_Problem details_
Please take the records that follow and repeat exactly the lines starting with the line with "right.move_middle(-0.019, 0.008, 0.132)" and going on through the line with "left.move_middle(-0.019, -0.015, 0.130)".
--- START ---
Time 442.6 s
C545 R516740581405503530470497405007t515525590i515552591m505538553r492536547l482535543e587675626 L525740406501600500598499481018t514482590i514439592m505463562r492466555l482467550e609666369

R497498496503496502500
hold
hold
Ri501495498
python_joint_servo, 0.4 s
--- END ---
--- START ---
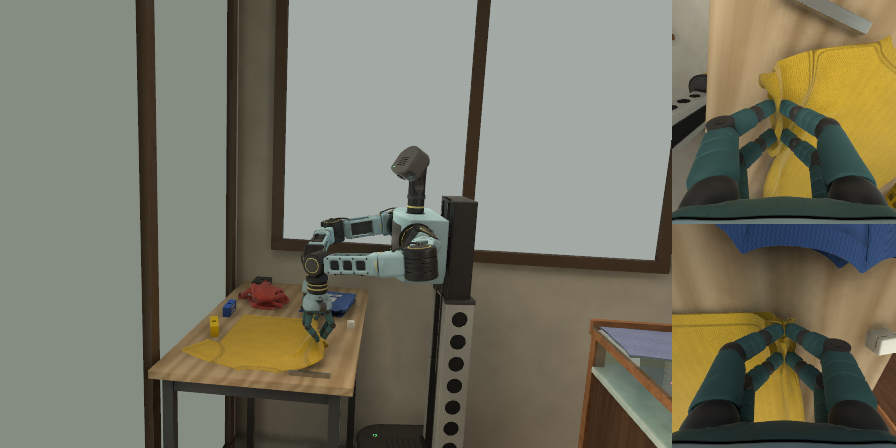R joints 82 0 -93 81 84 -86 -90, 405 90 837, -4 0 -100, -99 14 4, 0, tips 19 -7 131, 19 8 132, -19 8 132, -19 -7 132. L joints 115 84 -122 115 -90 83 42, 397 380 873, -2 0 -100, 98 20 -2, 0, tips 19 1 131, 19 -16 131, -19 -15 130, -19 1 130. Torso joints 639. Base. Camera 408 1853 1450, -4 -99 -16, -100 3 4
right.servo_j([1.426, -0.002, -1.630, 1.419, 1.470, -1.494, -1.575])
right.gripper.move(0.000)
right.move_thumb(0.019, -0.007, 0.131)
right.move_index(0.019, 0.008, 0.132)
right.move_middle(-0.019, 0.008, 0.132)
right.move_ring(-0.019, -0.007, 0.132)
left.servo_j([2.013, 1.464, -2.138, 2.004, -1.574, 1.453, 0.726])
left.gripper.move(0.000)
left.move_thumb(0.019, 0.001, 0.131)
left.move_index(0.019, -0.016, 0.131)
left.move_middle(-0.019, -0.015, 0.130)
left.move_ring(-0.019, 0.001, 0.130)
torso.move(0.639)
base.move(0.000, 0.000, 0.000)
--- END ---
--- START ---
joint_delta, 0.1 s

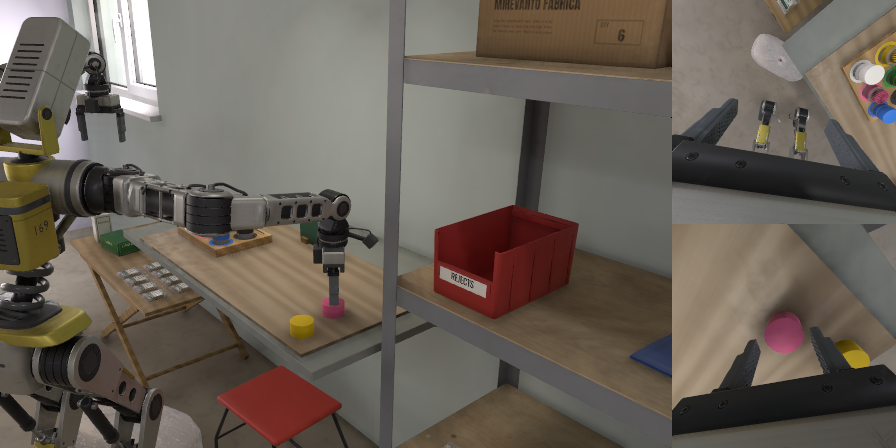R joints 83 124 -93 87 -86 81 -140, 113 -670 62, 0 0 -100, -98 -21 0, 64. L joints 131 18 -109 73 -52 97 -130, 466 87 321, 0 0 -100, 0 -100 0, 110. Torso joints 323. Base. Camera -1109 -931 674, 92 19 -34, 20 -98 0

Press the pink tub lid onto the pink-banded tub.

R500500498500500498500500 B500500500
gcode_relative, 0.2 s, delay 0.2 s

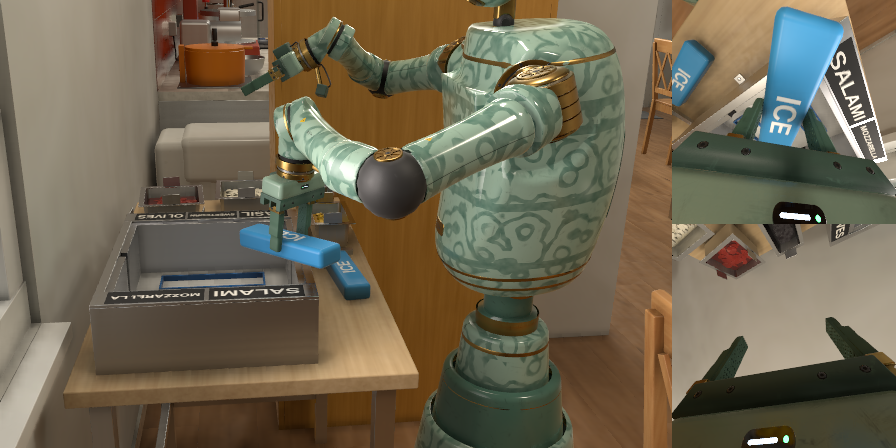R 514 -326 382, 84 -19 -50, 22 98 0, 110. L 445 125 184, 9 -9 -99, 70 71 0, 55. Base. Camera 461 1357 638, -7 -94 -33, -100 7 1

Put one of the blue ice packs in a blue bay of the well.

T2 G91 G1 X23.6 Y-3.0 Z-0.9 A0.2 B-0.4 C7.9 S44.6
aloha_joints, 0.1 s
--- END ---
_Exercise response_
right.move_middle(-0.019, 0.008, 0.132)
right.move_ring(-0.019, -0.007, 0.132)
left.servo_j([2.013, 1.464, -2.138, 2.004, -1.574, 1.453, 0.726])
left.gripper.move(0.000)
left.move_thumb(0.019, 0.001, 0.131)
left.move_index(0.019, -0.016, 0.131)
left.move_middle(-0.019, -0.015, 0.130)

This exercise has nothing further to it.